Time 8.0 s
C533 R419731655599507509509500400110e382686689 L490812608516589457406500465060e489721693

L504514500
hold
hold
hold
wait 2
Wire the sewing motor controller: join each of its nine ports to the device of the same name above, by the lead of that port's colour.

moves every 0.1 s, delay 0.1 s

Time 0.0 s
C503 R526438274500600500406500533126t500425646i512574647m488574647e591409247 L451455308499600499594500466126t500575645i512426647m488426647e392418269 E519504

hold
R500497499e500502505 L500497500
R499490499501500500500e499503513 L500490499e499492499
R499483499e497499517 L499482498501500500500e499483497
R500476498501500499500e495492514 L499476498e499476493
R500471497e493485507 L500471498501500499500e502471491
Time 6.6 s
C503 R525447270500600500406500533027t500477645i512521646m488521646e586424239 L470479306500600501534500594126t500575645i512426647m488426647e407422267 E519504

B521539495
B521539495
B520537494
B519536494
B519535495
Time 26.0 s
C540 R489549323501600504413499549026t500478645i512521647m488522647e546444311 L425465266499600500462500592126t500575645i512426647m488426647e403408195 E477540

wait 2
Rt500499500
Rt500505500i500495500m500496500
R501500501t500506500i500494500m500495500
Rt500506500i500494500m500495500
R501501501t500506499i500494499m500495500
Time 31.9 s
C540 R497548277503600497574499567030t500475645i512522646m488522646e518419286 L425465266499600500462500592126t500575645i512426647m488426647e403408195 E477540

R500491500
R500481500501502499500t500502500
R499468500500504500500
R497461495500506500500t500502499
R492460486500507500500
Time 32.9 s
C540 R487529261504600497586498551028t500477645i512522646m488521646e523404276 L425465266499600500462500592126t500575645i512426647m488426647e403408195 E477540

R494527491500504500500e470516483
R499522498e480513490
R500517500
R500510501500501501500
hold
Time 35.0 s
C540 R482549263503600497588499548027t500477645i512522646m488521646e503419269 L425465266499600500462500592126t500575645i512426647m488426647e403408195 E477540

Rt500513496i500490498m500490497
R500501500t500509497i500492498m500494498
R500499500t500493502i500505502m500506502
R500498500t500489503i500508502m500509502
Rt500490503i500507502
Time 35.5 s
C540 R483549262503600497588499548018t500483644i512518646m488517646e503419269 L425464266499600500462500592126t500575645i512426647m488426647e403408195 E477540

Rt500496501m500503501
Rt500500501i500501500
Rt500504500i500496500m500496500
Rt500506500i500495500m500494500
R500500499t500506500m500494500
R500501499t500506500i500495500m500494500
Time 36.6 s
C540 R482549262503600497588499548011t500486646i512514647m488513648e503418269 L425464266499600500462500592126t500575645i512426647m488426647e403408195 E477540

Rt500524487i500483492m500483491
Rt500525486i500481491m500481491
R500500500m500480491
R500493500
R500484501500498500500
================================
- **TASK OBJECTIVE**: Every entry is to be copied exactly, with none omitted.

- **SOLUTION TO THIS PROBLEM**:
Time 8.0 s
C533 R419731655599507509509500400110e382686689 L490812608516589457406500465060e489721693

L504514500
hold
hold
hold
wait 2
Wire the sewing motor controller: join each of its nine ports to the device of the same name above, by the lead of that port's colour.

moves every 0.1 s, delay 0.1 s

Time 0.0 s
C503 R526438274500600500406500533126t500425646i512574647m488574647e591409247 L451455308499600499594500466126t500575645i512426647m488426647e392418269 E519504

hold
R500497499e500502505 L500497500
R499490499501500500500e499503513 L500490499e499492499
R499483499e497499517 L499482498501500500500e499483497
R500476498501500499500e495492514 L499476498e499476493
R500471497e493485507 L500471498501500499500e502471491
Time 6.6 s
C503 R525447270500600500406500533027t500477645i512521646m488521646e586424239 L470479306500600501534500594126t500575645i512426647m488426647e407422267 E519504

B521539495
B521539495
B520537494
B519536494
B519535495
Time 26.0 s
C540 R489549323501600504413499549026t500478645i512521647m488522647e546444311 L425465266499600500462500592126t500575645i512426647m488426647e403408195 E477540

wait 2
Rt500499500
Rt500505500i500495500m500496500
R501500501t500506500i500494500m500495500
Rt500506500i500494500m500495500
R501501501t500506499i500494499m500495500
Time 31.9 s
C540 R497548277503600497574499567030t500475645i512522646m488522646e518419286 L425465266499600500462500592126t500575645i512426647m488426647e403408195 E477540

R500491500
R500481500501502499500t500502500
R499468500500504500500
R497461495500506500500t500502499
R492460486500507500500
Time 32.9 s
C540 R487529261504600497586498551028t500477645i512522646m488521646e523404276 L425465266499600500462500592126t500575645i512426647m488426647e403408195 E477540

R494527491500504500500e470516483
R499522498e480513490
R500517500
R500510501500501501500
hold
Time 35.0 s
C540 R482549263503600497588499548027t500477645i512522646m488521646e503419269 L425465266499600500462500592126t500575645i512426647m488426647e403408195 E477540

Rt500513496i500490498m500490497
R500501500t500509497i500492498m500494498
R500499500t500493502i500505502m500506502
R500498500t500489503i500508502m500509502
Rt500490503i500507502
Time 35.5 s
C540 R483549262503600497588499548018t500483644i512518646m488517646e503419269 L425464266499600500462500592126t500575645i512426647m488426647e403408195 E477540

Rt500496501m500503501
Rt500500501i500501500
Rt500504500i500496500m500496500
Rt500506500i500495500m500494500
R500500499t500506500m500494500
R500501499t500506500i500495500m500494500
Time 36.6 s
C540 R482549262503600497588499548011t500486646i512514647m488513648e503418269 L425464266499600500462500592126t500575645i512426647m488426647e403408195 E477540

Rt500524487i500483492m500483491
Rt500525486i500481491m500481491
R500500500m500480491
R500493500
R500484501500498500500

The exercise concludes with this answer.